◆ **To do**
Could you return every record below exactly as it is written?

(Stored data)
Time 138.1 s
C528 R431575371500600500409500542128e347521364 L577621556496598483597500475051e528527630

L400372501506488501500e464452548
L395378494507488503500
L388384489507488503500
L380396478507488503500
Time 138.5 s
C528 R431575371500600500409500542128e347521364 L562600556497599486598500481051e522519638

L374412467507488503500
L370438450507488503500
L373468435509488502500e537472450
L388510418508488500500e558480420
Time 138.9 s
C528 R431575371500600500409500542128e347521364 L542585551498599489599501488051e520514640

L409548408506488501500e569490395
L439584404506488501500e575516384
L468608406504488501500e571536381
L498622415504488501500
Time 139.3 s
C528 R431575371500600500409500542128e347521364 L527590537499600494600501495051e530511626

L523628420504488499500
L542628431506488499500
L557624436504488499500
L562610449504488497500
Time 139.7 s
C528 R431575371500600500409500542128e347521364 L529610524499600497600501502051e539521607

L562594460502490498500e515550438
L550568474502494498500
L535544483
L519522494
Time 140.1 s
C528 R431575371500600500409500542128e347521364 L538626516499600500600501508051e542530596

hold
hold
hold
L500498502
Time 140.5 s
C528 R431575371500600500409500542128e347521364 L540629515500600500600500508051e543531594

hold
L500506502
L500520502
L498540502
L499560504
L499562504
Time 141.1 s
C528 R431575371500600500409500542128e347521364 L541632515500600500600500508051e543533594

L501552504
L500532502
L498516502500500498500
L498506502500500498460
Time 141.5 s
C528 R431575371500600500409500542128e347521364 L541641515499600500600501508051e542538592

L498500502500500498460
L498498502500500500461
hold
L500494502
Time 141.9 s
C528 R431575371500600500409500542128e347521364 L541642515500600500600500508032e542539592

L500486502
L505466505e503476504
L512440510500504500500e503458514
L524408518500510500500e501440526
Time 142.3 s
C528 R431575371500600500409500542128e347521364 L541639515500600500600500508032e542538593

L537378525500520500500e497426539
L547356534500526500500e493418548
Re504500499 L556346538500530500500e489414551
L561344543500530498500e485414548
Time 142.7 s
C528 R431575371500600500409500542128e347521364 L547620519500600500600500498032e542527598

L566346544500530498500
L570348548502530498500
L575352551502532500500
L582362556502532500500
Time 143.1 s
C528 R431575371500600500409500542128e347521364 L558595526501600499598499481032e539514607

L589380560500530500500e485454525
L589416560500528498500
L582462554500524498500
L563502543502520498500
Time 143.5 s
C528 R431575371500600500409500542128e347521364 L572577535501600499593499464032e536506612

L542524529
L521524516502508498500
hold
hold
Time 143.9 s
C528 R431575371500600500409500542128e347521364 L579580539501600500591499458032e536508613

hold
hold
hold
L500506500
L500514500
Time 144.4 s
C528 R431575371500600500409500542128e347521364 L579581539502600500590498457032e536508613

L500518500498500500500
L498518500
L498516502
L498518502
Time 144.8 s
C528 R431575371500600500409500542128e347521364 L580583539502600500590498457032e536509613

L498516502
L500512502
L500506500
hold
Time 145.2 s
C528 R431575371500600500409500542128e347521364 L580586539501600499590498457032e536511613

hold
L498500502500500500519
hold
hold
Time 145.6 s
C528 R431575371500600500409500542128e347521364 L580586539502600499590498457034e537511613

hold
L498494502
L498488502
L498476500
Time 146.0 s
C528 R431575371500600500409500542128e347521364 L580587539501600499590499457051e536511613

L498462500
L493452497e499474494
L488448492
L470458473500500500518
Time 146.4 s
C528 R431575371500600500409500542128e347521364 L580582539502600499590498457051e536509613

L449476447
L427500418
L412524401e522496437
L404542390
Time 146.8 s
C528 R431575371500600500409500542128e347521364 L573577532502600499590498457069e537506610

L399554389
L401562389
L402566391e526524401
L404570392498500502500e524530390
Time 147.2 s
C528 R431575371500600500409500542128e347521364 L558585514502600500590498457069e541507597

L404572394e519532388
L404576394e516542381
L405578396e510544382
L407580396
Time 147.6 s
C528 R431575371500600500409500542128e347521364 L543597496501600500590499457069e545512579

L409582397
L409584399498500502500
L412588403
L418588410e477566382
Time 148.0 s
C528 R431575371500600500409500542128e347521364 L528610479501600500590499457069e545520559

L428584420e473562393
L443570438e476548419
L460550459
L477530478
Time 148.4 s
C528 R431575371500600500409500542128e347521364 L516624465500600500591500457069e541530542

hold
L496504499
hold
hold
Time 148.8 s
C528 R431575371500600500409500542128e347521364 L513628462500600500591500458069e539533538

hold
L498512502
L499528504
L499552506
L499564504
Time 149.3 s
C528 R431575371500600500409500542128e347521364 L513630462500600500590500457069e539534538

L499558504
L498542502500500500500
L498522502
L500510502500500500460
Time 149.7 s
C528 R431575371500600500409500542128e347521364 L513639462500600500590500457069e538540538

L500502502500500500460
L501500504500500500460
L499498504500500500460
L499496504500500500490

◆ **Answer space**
Time 138.1 s
C528 R431575371500600500409500542128e347521364 L577621556496598483597500475051e528527630

L400372501506488501500e464452548
L395378494507488503500
L388384489507488503500
L380396478507488503500
Time 138.5 s
C528 R431575371500600500409500542128e347521364 L562600556497599486598500481051e522519638

L374412467507488503500
L370438450507488503500
L373468435509488502500e537472450
L388510418508488500500e558480420
Time 138.9 s
C528 R431575371500600500409500542128e347521364 L542585551498599489599501488051e520514640

L409548408506488501500e569490395
L439584404506488501500e575516384
L468608406504488501500e571536381
L498622415504488501500
Time 139.3 s
C528 R431575371500600500409500542128e347521364 L527590537499600494600501495051e530511626

L523628420504488499500
L542628431506488499500
L557624436504488499500
L562610449504488497500
Time 139.7 s
C528 R431575371500600500409500542128e347521364 L529610524499600497600501502051e539521607

L562594460502490498500e515550438
L550568474502494498500
L535544483
L519522494
Time 140.1 s
C528 R431575371500600500409500542128e347521364 L538626516499600500600501508051e542530596

hold
hold
hold
L500498502
Time 140.5 s
C528 R431575371500600500409500542128e347521364 L540629515500600500600500508051e543531594

hold
L500506502
L500520502
L498540502
L499560504
L499562504
Time 141.1 s
C528 R431575371500600500409500542128e347521364 L541632515500600500600500508051e543533594

L501552504
L500532502
L498516502500500498500
L498506502500500498460
Time 141.5 s
C528 R431575371500600500409500542128e347521364 L541641515499600500600501508051e542538592

L498500502500500498460
L498498502500500500461
hold
L500494502
Time 141.9 s
C528 R431575371500600500409500542128e347521364 L541642515500600500600500508032e542539592

L500486502
L505466505e503476504
L512440510500504500500e503458514
L524408518500510500500e501440526
Time 142.3 s
C528 R431575371500600500409500542128e347521364 L541639515500600500600500508032e542538593

L537378525500520500500e497426539
L547356534500526500500e493418548
Re504500499 L556346538500530500500e489414551
L561344543500530498500e485414548
Time 142.7 s
C528 R431575371500600500409500542128e347521364 L547620519500600500600500498032e542527598

L566346544500530498500
L570348548502530498500
L575352551502532500500
L582362556502532500500
Time 143.1 s
C528 R431575371500600500409500542128e347521364 L558595526501600499598499481032e539514607

L589380560500530500500e485454525
L589416560500528498500
L582462554500524498500
L563502543502520498500
Time 143.5 s
C528 R431575371500600500409500542128e347521364 L572577535501600499593499464032e536506612

L542524529
L521524516502508498500
hold
hold
Time 143.9 s
C528 R431575371500600500409500542128e347521364 L579580539501600500591499458032e536508613

hold
hold
hold
L500506500
L500514500
Time 144.4 s
C528 R431575371500600500409500542128e347521364 L579581539502600500590498457032e536508613

L500518500498500500500
L498518500
L498516502
L498518502
Time 144.8 s
C528 R431575371500600500409500542128e347521364 L580583539502600500590498457032e536509613

L498516502
L500512502
L500506500
hold
Time 145.2 s
C528 R431575371500600500409500542128e347521364 L580586539501600499590498457032e536511613

hold
L498500502500500500519
hold
hold
Time 145.6 s
C528 R431575371500600500409500542128e347521364 L580586539502600499590498457034e537511613

hold
L498494502
L498488502
L498476500
Time 146.0 s
C528 R431575371500600500409500542128e347521364 L580587539501600499590499457051e536511613

L498462500
L493452497e499474494
L488448492
L470458473500500500518
Time 146.4 s
C528 R431575371500600500409500542128e347521364 L580582539502600499590498457051e536509613

L449476447
L427500418
L412524401e522496437
L404542390
Time 146.8 s
C528 R431575371500600500409500542128e347521364 L573577532502600499590498457069e537506610

L399554389
L401562389
L402566391e526524401
L404570392498500502500e524530390
Time 147.2 s
C528 R431575371500600500409500542128e347521364 L558585514502600500590498457069e541507597

L404572394e519532388
L404576394e516542381
L405578396e510544382
L407580396
Time 147.6 s
C528 R431575371500600500409500542128e347521364 L543597496501600500590499457069e545512579

L409582397
L409584399498500502500
L412588403
L418588410e477566382
Time 148.0 s
C528 R431575371500600500409500542128e347521364 L528610479501600500590499457069e545520559

L428584420e473562393
L443570438e476548419
L460550459
L477530478
Time 148.4 s
C528 R431575371500600500409500542128e347521364 L516624465500600500591500457069e541530542

hold
L496504499
hold
hold
Time 148.8 s
C528 R431575371500600500409500542128e347521364 L513628462500600500591500458069e539533538

hold
L498512502
L499528504
L499552506
L499564504
Time 149.3 s
C528 R431575371500600500409500542128e347521364 L513630462500600500590500457069e539534538

L499558504
L498542502500500500500
L498522502
L500510502500500500460
Time 149.7 s
C528 R431575371500600500409500542128e347521364 L513639462500600500590500457069e538540538

L500502502500500500460
L501500504500500500460
L499498504500500500460
L499496504500500500490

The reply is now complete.